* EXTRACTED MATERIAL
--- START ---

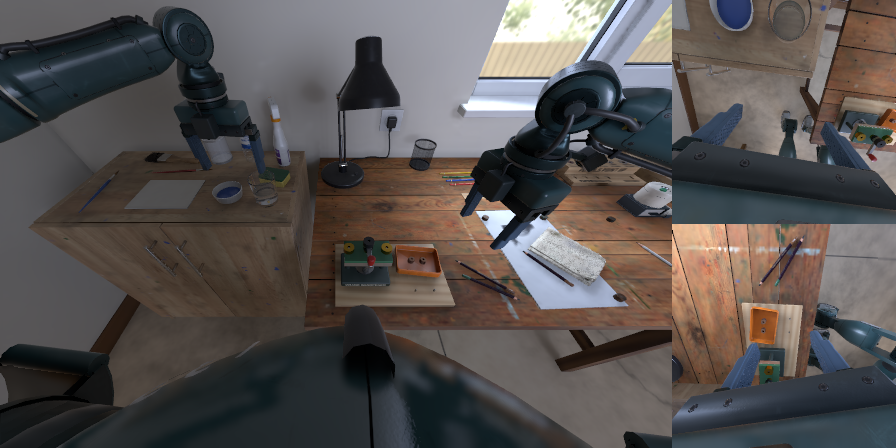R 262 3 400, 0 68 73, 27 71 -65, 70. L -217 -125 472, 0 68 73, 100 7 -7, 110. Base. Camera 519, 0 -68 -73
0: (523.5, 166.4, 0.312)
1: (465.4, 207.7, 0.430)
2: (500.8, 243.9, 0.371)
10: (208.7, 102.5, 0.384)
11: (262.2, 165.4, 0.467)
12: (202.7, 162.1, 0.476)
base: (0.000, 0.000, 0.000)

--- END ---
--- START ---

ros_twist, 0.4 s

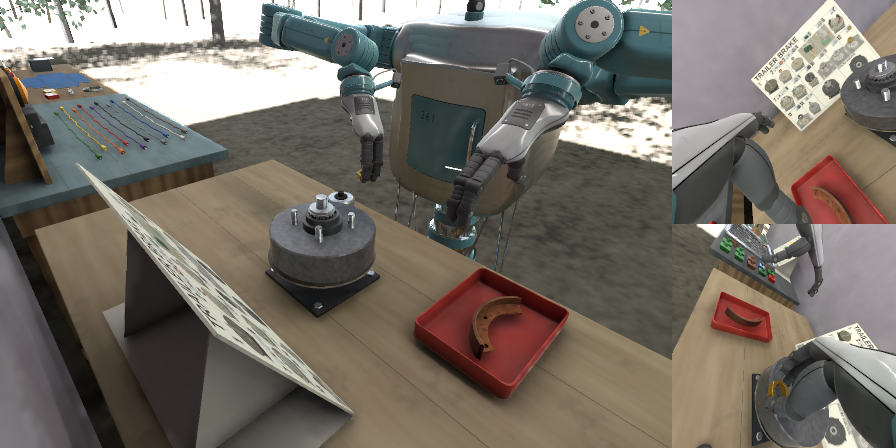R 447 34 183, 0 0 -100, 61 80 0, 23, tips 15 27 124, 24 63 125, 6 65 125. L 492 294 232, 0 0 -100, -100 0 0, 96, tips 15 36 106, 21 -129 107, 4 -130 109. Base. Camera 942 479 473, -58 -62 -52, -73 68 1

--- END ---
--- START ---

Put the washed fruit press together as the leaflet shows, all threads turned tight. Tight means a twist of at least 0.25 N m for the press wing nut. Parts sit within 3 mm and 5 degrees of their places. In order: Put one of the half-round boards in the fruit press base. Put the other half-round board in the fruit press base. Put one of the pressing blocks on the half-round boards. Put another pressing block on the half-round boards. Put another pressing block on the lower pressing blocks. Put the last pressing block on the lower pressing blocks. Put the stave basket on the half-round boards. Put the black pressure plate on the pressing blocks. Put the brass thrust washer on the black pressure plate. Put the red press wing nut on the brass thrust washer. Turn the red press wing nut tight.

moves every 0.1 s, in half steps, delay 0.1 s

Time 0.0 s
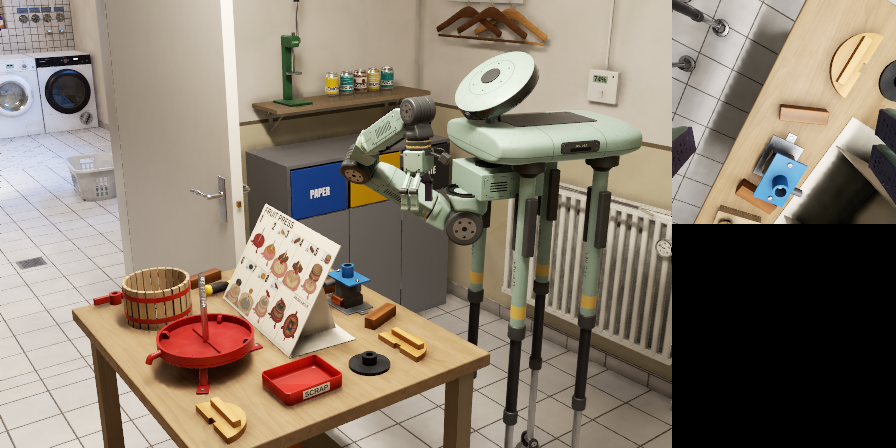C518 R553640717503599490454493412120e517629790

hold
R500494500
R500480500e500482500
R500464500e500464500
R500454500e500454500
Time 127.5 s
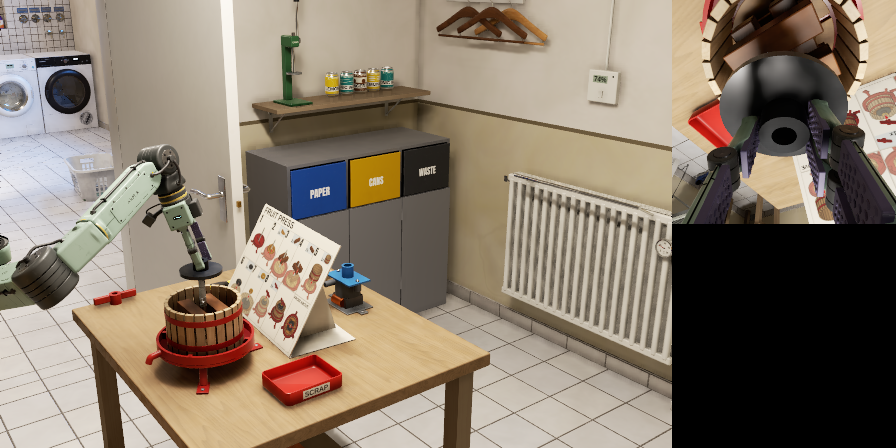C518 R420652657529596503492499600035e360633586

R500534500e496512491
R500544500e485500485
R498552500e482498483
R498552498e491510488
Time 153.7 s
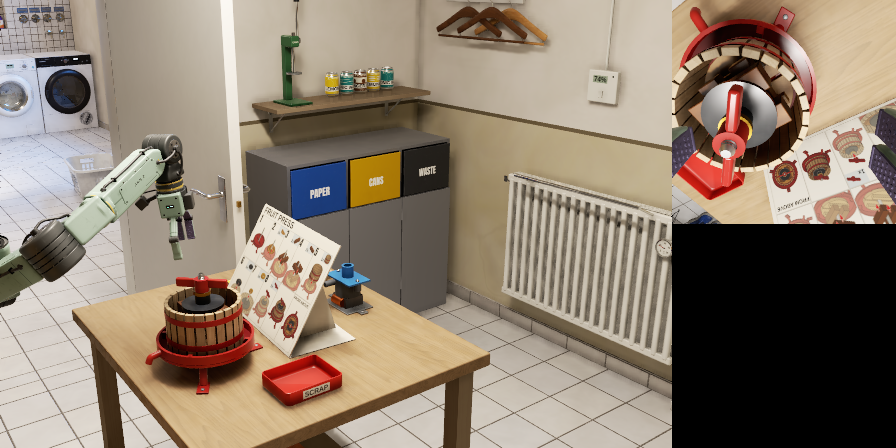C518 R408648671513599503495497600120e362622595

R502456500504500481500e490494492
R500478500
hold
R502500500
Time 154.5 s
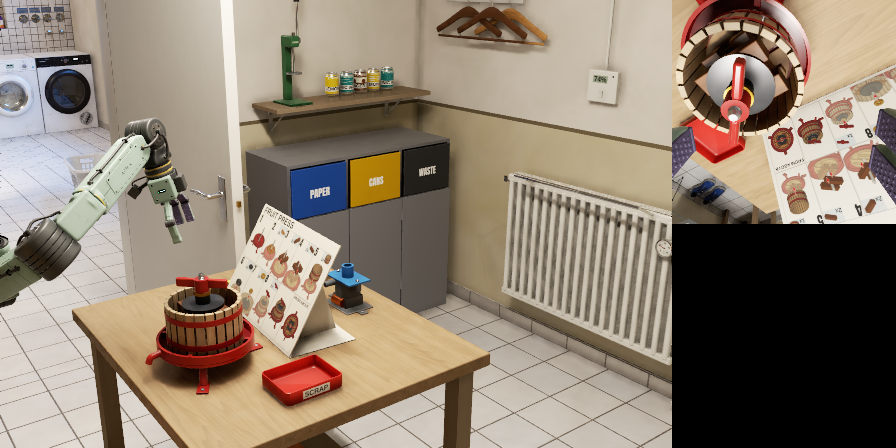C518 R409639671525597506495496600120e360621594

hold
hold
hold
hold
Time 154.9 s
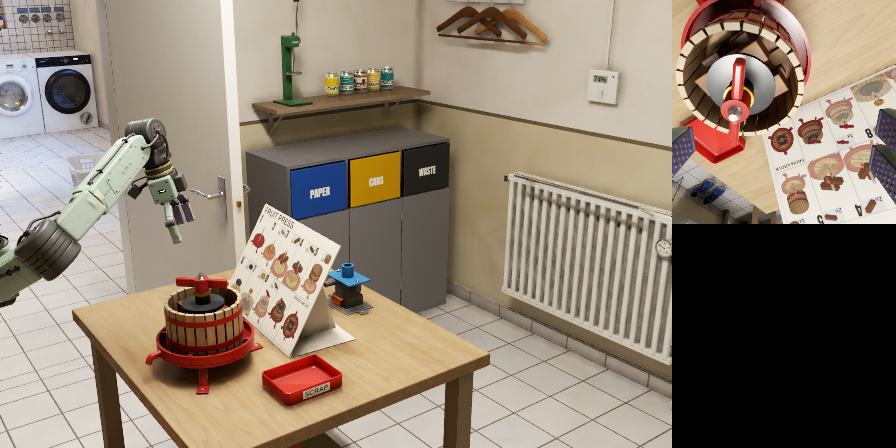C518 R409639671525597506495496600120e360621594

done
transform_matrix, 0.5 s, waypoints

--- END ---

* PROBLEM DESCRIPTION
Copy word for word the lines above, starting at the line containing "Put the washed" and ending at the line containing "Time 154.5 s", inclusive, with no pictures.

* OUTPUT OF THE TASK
Put the washed fruit press together as the leaflet shows, all threads turned tight. Tight means a twist of at least 0.25 N m for the press wing nut. Parts sit within 3 mm and 5 degrees of their places. In order: Put one of the half-round boards in the fruit press base. Put the other half-round board in the fruit press base. Put one of the pressing blocks on the half-round boards. Put another pressing block on the half-round boards. Put another pressing block on the lower pressing blocks. Put the last pressing block on the lower pressing blocks. Put the stave basket on the half-round boards. Put the black pressure plate on the pressing blocks. Put the brass thrust washer on the black pressure plate. Put the red press wing nut on the brass thrust washer. Turn the red press wing nut tight.

moves every 0.1 s, in half steps, delay 0.1 s

Time 0.0 s
C518 R553640717503599490454493412120e517629790

hold
R500494500
R500480500e500482500
R500464500e500464500
R500454500e500454500
Time 127.5 s
C518 R420652657529596503492499600035e360633586

R500534500e496512491
R500544500e485500485
R498552500e482498483
R498552498e491510488
Time 153.7 s
C518 R408648671513599503495497600120e362622595

R502456500504500481500e490494492
R500478500
hold
R502500500
Time 154.5 s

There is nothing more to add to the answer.